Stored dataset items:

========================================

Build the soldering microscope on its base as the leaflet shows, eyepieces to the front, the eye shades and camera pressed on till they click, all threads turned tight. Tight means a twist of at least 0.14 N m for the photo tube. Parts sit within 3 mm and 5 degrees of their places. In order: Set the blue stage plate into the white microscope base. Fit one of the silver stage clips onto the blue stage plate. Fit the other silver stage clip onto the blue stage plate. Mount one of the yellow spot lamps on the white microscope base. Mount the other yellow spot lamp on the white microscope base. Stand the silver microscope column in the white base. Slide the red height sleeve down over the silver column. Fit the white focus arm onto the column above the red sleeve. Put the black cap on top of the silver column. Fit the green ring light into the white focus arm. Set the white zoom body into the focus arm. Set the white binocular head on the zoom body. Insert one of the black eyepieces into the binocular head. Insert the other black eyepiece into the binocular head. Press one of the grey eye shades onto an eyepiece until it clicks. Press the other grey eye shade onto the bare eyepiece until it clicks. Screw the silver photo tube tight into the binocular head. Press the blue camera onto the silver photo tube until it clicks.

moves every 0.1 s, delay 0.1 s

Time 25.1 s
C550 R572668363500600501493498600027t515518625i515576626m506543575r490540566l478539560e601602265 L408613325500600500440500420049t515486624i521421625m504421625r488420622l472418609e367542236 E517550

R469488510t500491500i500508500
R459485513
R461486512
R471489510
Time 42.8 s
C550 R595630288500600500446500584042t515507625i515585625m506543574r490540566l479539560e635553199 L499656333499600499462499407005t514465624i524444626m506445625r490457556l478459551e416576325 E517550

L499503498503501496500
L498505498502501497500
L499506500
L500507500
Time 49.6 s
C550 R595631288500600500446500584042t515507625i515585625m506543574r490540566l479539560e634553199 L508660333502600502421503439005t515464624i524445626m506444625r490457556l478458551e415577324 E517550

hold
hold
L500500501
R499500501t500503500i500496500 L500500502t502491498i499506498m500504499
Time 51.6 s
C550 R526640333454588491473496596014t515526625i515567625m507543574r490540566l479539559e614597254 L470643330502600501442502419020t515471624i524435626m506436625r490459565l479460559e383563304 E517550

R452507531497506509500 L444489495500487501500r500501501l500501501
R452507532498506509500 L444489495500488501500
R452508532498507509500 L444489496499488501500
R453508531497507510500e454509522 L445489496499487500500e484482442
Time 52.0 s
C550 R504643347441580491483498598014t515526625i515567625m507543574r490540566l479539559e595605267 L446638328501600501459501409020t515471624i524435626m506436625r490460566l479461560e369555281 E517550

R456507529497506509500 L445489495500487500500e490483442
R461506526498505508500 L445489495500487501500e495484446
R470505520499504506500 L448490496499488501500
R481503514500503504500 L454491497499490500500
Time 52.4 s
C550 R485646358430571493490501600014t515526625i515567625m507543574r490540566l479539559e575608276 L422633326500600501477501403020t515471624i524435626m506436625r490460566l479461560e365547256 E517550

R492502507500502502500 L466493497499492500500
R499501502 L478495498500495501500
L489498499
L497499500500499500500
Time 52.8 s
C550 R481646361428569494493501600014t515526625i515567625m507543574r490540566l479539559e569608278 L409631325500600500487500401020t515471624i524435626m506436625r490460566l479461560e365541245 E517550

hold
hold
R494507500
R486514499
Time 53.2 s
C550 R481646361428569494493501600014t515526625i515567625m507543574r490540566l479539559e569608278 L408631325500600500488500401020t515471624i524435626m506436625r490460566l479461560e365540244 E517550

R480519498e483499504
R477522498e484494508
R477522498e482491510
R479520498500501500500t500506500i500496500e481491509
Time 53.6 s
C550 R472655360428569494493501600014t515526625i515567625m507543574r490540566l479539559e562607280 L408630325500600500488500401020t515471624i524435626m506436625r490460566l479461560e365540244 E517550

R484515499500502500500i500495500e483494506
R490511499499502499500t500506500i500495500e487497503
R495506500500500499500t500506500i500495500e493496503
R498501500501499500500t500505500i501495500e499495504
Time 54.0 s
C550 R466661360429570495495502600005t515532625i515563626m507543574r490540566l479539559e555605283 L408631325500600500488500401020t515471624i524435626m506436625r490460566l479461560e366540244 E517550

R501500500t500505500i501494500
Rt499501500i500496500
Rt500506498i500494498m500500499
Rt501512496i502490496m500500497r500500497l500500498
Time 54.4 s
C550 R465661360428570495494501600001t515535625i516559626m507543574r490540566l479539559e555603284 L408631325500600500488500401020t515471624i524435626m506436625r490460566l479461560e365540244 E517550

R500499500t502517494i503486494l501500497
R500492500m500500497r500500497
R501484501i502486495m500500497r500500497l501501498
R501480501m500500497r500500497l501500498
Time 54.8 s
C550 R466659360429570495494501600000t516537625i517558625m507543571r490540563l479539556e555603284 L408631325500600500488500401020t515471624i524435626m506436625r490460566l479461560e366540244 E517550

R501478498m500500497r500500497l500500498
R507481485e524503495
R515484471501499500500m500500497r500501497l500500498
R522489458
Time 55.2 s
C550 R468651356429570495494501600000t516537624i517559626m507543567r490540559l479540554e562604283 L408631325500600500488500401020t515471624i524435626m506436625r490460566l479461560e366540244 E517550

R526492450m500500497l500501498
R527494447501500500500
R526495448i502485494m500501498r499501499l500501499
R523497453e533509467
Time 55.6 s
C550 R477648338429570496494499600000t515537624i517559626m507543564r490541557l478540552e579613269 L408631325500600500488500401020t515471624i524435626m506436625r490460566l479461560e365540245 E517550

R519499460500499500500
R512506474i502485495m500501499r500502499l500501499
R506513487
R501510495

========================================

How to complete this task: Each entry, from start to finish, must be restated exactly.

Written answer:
Build the soldering microscope on its base as the leaflet shows, eyepieces to the front, the eye shades and camera pressed on till they click, all threads turned tight. Tight means a twist of at least 0.14 N m for the photo tube. Parts sit within 3 mm and 5 degrees of their places. In order: Set the blue stage plate into the white microscope base. Fit one of the silver stage clips onto the blue stage plate. Fit the other silver stage clip onto the blue stage plate. Mount one of the yellow spot lamps on the white microscope base. Mount the other yellow spot lamp on the white microscope base. Stand the silver microscope column in the white base. Slide the red height sleeve down over the silver column. Fit the white focus arm onto the column above the red sleeve. Put the black cap on top of the silver column. Fit the green ring light into the white focus arm. Set the white zoom body into the focus arm. Set the white binocular head on the zoom body. Insert one of the black eyepieces into the binocular head. Insert the other black eyepiece into the binocular head. Press one of the grey eye shades onto an eyepiece until it clicks. Press the other grey eye shade onto the bare eyepiece until it clicks. Screw the silver photo tube tight into the binocular head. Press the blue camera onto the silver photo tube until it clicks.

moves every 0.1 s, delay 0.1 s

Time 25.1 s
C550 R572668363500600501493498600027t515518625i515576626m506543575r490540566l478539560e601602265 L408613325500600500440500420049t515486624i521421625m504421625r488420622l472418609e367542236 E517550

R469488510t500491500i500508500
R459485513
R461486512
R471489510
Time 42.8 s
C550 R595630288500600500446500584042t515507625i515585625m506543574r490540566l479539560e635553199 L499656333499600499462499407005t514465624i524444626m506445625r490457556l478459551e416576325 E517550

L499503498503501496500
L498505498502501497500
L499506500
L500507500
Time 49.6 s
C550 R595631288500600500446500584042t515507625i515585625m506543574r490540566l479539560e634553199 L508660333502600502421503439005t515464624i524445626m506444625r490457556l478458551e415577324 E517550

hold
hold
L500500501
R499500501t500503500i500496500 L500500502t502491498i499506498m500504499
Time 51.6 s
C550 R526640333454588491473496596014t515526625i515567625m507543574r490540566l479539559e614597254 L470643330502600501442502419020t515471624i524435626m506436625r490459565l479460559e383563304 E517550

R452507531497506509500 L444489495500487501500r500501501l500501501
R452507532498506509500 L444489495500488501500
R452508532498507509500 L444489496499488501500
R453508531497507510500e454509522 L445489496499487500500e484482442
Time 52.0 s
C550 R504643347441580491483498598014t515526625i515567625m507543574r490540566l479539559e595605267 L446638328501600501459501409020t515471624i524435626m506436625r490460566l479461560e369555281 E517550

R456507529497506509500 L445489495500487500500e490483442
R461506526498505508500 L445489495500487501500e495484446
R470505520499504506500 L448490496499488501500
R481503514500503504500 L454491497499490500500
Time 52.4 s
C550 R485646358430571493490501600014t515526625i515567625m507543574r490540566l479539559e575608276 L422633326500600501477501403020t515471624i524435626m506436625r490460566l479461560e365547256 E517550

R492502507500502502500 L466493497499492500500
R499501502 L478495498500495501500
L489498499
L497499500500499500500
Time 52.8 s
C550 R481646361428569494493501600014t515526625i515567625m507543574r490540566l479539559e569608278 L409631325500600500487500401020t515471624i524435626m506436625r490460566l479461560e365541245 E517550

hold
hold
R494507500
R486514499
Time 53.2 s
C550 R481646361428569494493501600014t515526625i515567625m507543574r490540566l479539559e569608278 L408631325500600500488500401020t515471624i524435626m506436625r490460566l479461560e365540244 E517550

R480519498e483499504
R477522498e484494508
R477522498e482491510
R479520498500501500500t500506500i500496500e481491509
Time 53.6 s
C550 R472655360428569494493501600014t515526625i515567625m507543574r490540566l479539559e562607280 L408630325500600500488500401020t515471624i524435626m506436625r490460566l479461560e365540244 E517550

R484515499500502500500i500495500e483494506
R490511499499502499500t500506500i500495500e487497503
R495506500500500499500t500506500i500495500e493496503
R498501500501499500500t500505500i501495500e499495504
Time 54.0 s
C550 R466661360429570495495502600005t515532625i515563626m507543574r490540566l479539559e555605283 L408631325500600500488500401020t515471624i524435626m506436625r490460566l479461560e366540244 E517550

R501500500t500505500i501494500
Rt499501500i500496500
Rt500506498i500494498m500500499
Rt501512496i502490496m500500497r500500497l500500498
Time 54.4 s
C550 R465661360428570495494501600001t515535625i516559626m507543574r490540566l479539559e555603284 L408631325500600500488500401020t515471624i524435626m506436625r490460566l479461560e365540244 E517550

R500499500t502517494i503486494l501500497
R500492500m500500497r500500497
R501484501i502486495m500500497r500500497l501501498
R501480501m500500497r500500497l501500498
Time 54.8 s
C550 R466659360429570495494501600000t516537625i517558625m507543571r490540563l479539556e555603284 L408631325500600500488500401020t515471624i524435626m506436625r490460566l479461560e366540244 E517550

R501478498m500500497r500500497l500500498
R507481485e524503495
R515484471501499500500m500500497r500501497l500500498
R522489458
Time 55.2 s
C550 R468651356429570495494501600000t516537624i517559626m507543567r490540559l479540554e562604283 L408631325500600500488500401020t515471624i524435626m506436625r490460566l479461560e366540244 E517550

R526492450m500500497l500501498
R527494447501500500500
R526495448i502485494m500501498r499501499l500501499
R523497453e533509467
Time 55.6 s
C550 R477648338429570496494499600000t515537624i517559626m507543564r490541557l478540552e579613269 L408631325500600500488500401020t515471624i524435626m506436625r490460566l479461560e365540245 E517550

R519499460500499500500
R512506474i502485495m500501499r500502499l500501499
R506513487
R501510495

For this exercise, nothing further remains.